To handle noise and fault, it is essential to understand how they affect the behaviour or performance of a trained network. Noise or fault tolerant learning algorithms aim at training a network to attain acceptable performance even under noise and fault situations. A survey of various kinds of imperfect conditions in the traditional network model, such as radial basis function (RBF) networks, was reported in Martolia et al. (2015). Besides, failure tolerant ability of RBF networks was extensively studied (Leung et al. 2010; Feng et al. 2017; Murakami and Honda 2007). However, few results about failure tolerant ability of ELM networks were studied.
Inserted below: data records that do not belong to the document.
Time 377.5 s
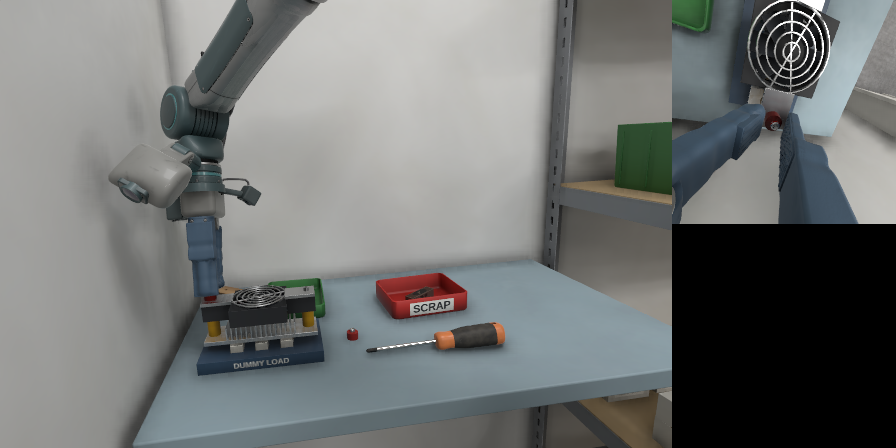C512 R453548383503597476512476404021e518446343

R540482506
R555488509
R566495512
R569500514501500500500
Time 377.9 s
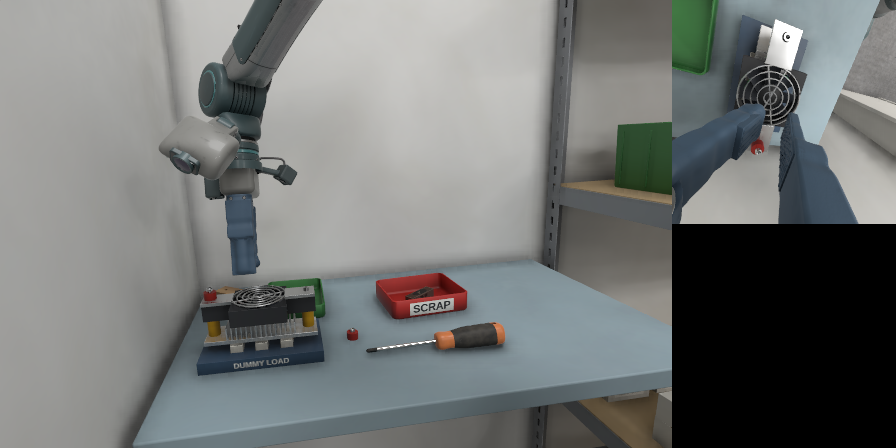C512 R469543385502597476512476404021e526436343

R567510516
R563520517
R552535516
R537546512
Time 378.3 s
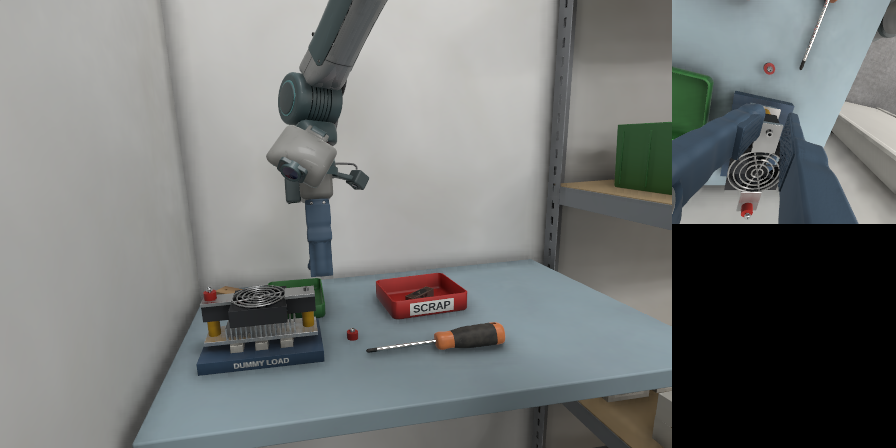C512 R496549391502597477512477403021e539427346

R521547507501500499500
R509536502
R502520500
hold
This paper investigates the noise tolerant performance of the SLFNN model trained by the incremental ELM concept. We consider that multiplicative weight noise exist between the input and hidden layers, and between the hidden and output layers. Firstly, a noise tolerant training objective function for SLFNNs is formulated. Afterwards, two incremental ELM algorithms, namely weight deviation incremental extreme learning machine (WDT-IELM) and weight deviation convex incremental extreme learning machine (WDTC-IELM), are derived.
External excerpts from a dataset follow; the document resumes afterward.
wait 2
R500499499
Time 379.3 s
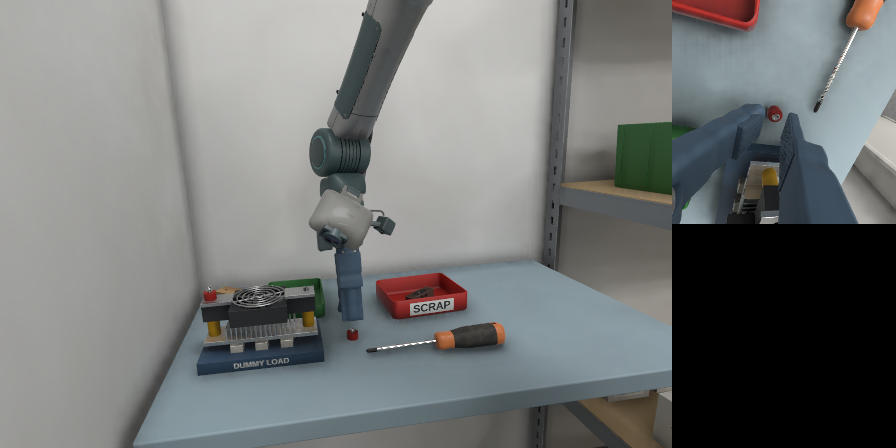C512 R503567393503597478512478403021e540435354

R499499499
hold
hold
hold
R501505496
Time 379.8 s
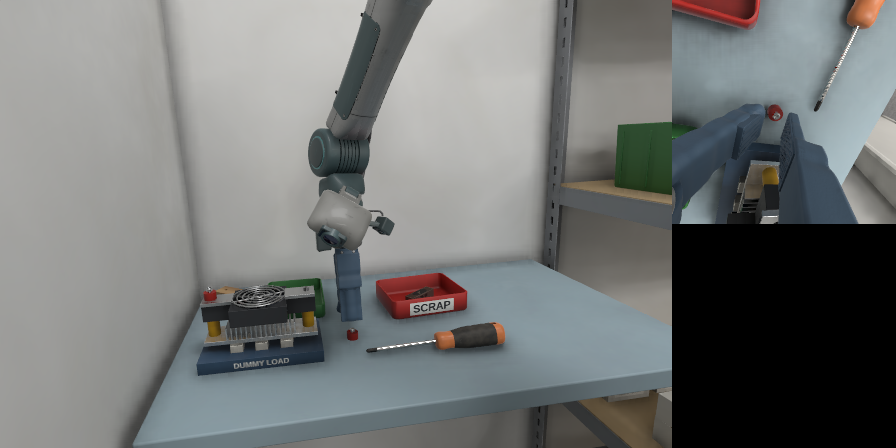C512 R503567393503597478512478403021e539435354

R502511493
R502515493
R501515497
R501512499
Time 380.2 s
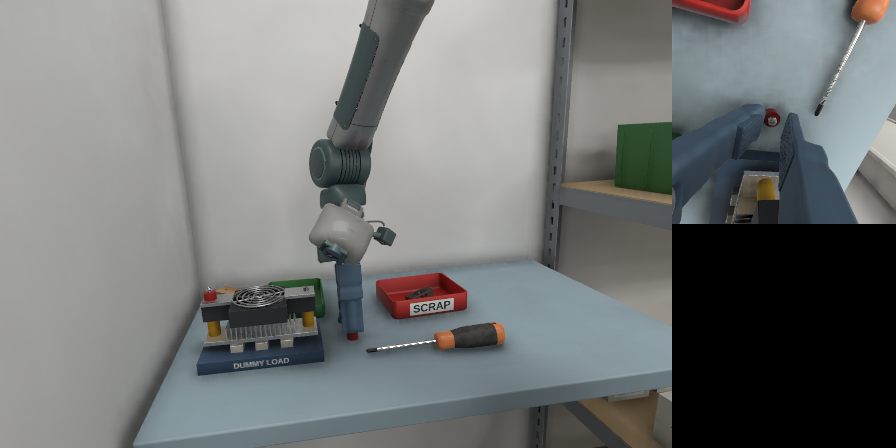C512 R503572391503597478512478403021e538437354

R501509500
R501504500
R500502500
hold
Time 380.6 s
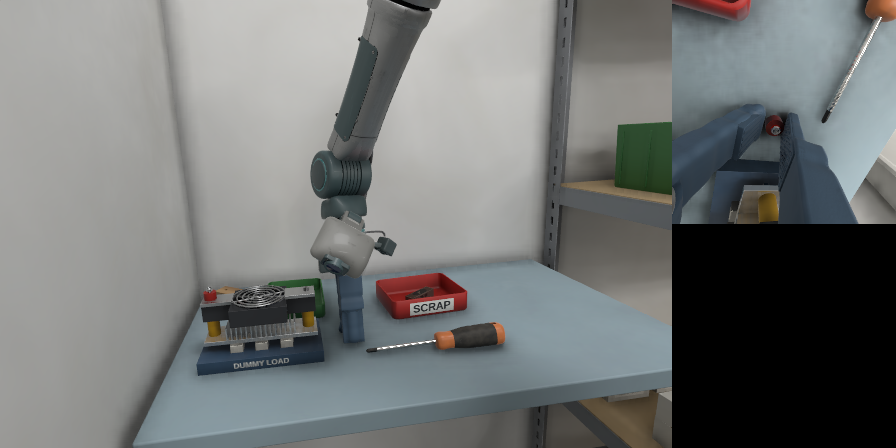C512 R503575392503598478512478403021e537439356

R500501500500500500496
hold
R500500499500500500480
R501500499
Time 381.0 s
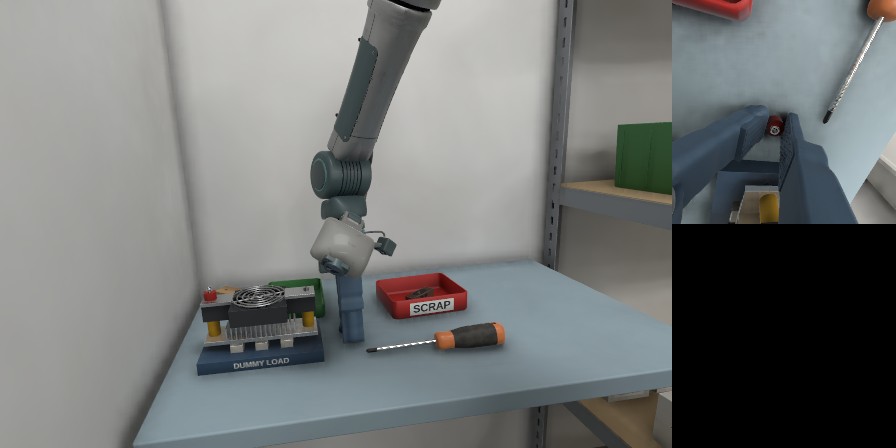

In the WDT-IELM algorithm, the hidden nodes are added into the existing network incrementally in the one-by-one manner. After adding a new hidden node, all the previous trained output weights are not modified .

In the WDTC-IELM algorithm, we use a strategy similar to WDT-IELM to create a SLFNN, but we use a simple updating rule to modify the previous trained output weights.

We show that for the two proposed ELM algorithms, the training objective values are non-increasing at each training iteration. We use several simulations, operated on several commonly used datasets, to validate the superiority of the two proposed algorithms. Compared to the original incremental ELM algorithms, the two proposed algorithms have much better ability to tolerate the multiplicative weight noise. In addition, we perform paired-t tests to show that the improvement of using the proposed algorithms is statistical significant.

The rest of the paper is organized as follows. The backgrounds on ELM are given in Sect. 2. In Sect. 3, weight noise models are presented and the noise tolerant objective function is derived. Sect. 4 presents the two proposed algorithms. In addition, in this section, we show that during training, the objective values are non-increasing. The simulation results are presented in Sect. 5. The paper is ended with conclusion in Sect. 6.

2 Mathematical background on extreme learning machine

The standard ELM was developed to train SLFNNs  (Huang et al. 2006; Huang and Chen 2007; Huang et al. 2006). In a SLFNN, there are three layers, namely, input, hidden and output layers. In the ELM concept, the input weights in between the input layer and the hidden layer are randomly generated. They do not need to be learned or tuned. Only the output weights in between the hidden layer and the output layer nodes are required to be trained. Hence, during learning, the computational cost is not prohibitive and is much lower than that of other traditional learning algorithms such as gradient descent (Guély and Siarry 1993).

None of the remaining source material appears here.